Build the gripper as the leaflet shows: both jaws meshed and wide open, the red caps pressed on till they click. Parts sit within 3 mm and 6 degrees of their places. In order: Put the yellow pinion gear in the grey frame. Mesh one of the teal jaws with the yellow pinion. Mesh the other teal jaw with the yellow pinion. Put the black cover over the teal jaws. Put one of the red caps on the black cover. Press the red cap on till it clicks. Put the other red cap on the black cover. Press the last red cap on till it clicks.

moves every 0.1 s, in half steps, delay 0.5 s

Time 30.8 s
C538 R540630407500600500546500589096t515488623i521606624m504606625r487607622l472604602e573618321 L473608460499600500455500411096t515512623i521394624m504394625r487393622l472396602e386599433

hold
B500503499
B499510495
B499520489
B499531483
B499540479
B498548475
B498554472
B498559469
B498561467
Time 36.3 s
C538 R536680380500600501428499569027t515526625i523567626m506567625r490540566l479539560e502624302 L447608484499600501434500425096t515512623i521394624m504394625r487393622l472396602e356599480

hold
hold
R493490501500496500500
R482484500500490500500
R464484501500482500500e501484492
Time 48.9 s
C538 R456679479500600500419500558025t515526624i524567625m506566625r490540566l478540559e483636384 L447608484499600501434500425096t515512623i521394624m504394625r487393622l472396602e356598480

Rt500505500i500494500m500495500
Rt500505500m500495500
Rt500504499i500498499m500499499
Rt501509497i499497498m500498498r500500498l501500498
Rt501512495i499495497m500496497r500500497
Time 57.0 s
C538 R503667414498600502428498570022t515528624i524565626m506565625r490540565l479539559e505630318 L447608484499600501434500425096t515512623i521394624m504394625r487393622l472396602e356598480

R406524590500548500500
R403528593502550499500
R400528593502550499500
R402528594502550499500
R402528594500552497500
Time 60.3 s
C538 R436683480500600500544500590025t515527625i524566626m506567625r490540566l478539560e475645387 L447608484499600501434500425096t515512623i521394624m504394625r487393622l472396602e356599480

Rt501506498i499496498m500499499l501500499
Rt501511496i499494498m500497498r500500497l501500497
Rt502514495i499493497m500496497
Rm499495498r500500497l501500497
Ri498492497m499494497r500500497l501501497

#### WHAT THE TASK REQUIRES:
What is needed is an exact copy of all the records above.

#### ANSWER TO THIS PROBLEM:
Build the gripper as the leaflet shows: both jaws meshed and wide open, the red caps pressed on till they click. Parts sit within 3 mm and 6 degrees of their places. In order: Put the yellow pinion gear in the grey frame. Mesh one of the teal jaws with the yellow pinion. Mesh the other teal jaw with the yellow pinion. Put the black cover over the teal jaws. Put one of the red caps on the black cover. Press the red cap on till it clicks. Put the other red cap on the black cover. Press the last red cap on till it clicks.

moves every 0.1 s, in half steps, delay 0.5 s

Time 30.8 s
C538 R540630407500600500546500589096t515488623i521606624m504606625r487607622l472604602e573618321 L473608460499600500455500411096t515512623i521394624m504394625r487393622l472396602e386599433

hold
B500503499
B499510495
B499520489
B499531483
B499540479
B498548475
B498554472
B498559469
B498561467
Time 36.3 s
C538 R536680380500600501428499569027t515526625i523567626m506567625r490540566l479539560e502624302 L447608484499600501434500425096t515512623i521394624m504394625r487393622l472396602e356599480

hold
hold
R493490501500496500500
R482484500500490500500
R464484501500482500500e501484492
Time 48.9 s
C538 R456679479500600500419500558025t515526624i524567625m506566625r490540566l478540559e483636384 L447608484499600501434500425096t515512623i521394624m504394625r487393622l472396602e356598480

Rt500505500i500494500m500495500
Rt500505500m500495500
Rt500504499i500498499m500499499
Rt501509497i499497498m500498498r500500498l501500498
Rt501512495i499495497m500496497r500500497
Time 57.0 s
C538 R503667414498600502428498570022t515528624i524565626m506565625r490540565l479539559e505630318 L447608484499600501434500425096t515512623i521394624m504394625r487393622l472396602e356598480

R406524590500548500500
R403528593502550499500
R400528593502550499500
R402528594502550499500
R402528594500552497500
Time 60.3 s
C538 R436683480500600500544500590025t515527625i524566626m506567625r490540566l478539560e475645387 L447608484499600501434500425096t515512623i521394624m504394625r487393622l472396602e356599480

Rt501506498i499496498m500499499l501500499
Rt501511496i499494498m500497498r500500497l501500497
Rt502514495i499493497m500496497
Rm499495498r500500497l501500497
Ri498492497m499494497r500500497l501501497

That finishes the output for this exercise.